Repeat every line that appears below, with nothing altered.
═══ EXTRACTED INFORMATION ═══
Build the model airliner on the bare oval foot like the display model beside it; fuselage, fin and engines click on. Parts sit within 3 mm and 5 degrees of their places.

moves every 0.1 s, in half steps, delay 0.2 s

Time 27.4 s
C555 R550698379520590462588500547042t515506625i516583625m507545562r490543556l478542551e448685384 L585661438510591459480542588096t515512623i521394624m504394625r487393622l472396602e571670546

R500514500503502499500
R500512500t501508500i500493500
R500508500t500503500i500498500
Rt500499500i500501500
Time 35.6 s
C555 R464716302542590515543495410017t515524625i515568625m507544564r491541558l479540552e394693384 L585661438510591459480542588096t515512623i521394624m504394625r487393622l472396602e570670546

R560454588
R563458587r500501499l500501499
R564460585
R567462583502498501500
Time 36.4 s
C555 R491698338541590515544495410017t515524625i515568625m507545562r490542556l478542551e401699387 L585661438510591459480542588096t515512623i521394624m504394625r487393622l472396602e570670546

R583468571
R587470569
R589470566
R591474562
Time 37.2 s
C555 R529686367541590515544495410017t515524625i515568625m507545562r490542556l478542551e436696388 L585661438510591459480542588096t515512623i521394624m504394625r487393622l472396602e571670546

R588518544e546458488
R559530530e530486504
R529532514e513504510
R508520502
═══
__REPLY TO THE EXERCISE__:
Build the model airliner on the bare oval foot like the display model beside it; fuselage, fin and engines click on. Parts sit within 3 mm and 5 degrees of their places.

moves every 0.1 s, in half steps, delay 0.2 s

Time 27.4 s
C555 R550698379520590462588500547042t515506625i516583625m507545562r490543556l478542551e448685384 L585661438510591459480542588096t515512623i521394624m504394625r487393622l472396602e571670546

R500514500503502499500
R500512500t501508500i500493500
R500508500t500503500i500498500
Rt500499500i500501500
Time 35.6 s
C555 R464716302542590515543495410017t515524625i515568625m507544564r491541558l479540552e394693384 L585661438510591459480542588096t515512623i521394624m504394625r487393622l472396602e570670546

R560454588
R563458587r500501499l500501499
R564460585
R567462583502498501500
Time 36.4 s
C555 R491698338541590515544495410017t515524625i515568625m507545562r490542556l478542551e401699387 L585661438510591459480542588096t515512623i521394624m504394625r487393622l472396602e570670546

R583468571
R587470569
R589470566
R591474562
Time 37.2 s
C555 R529686367541590515544495410017t515524625i515568625m507545562r490542556l478542551e436696388 L585661438510591459480542588096t515512623i521394624m504394625r487393622l472396602e571670546

R588518544e546458488
R559530530e530486504
R529532514e513504510
R508520502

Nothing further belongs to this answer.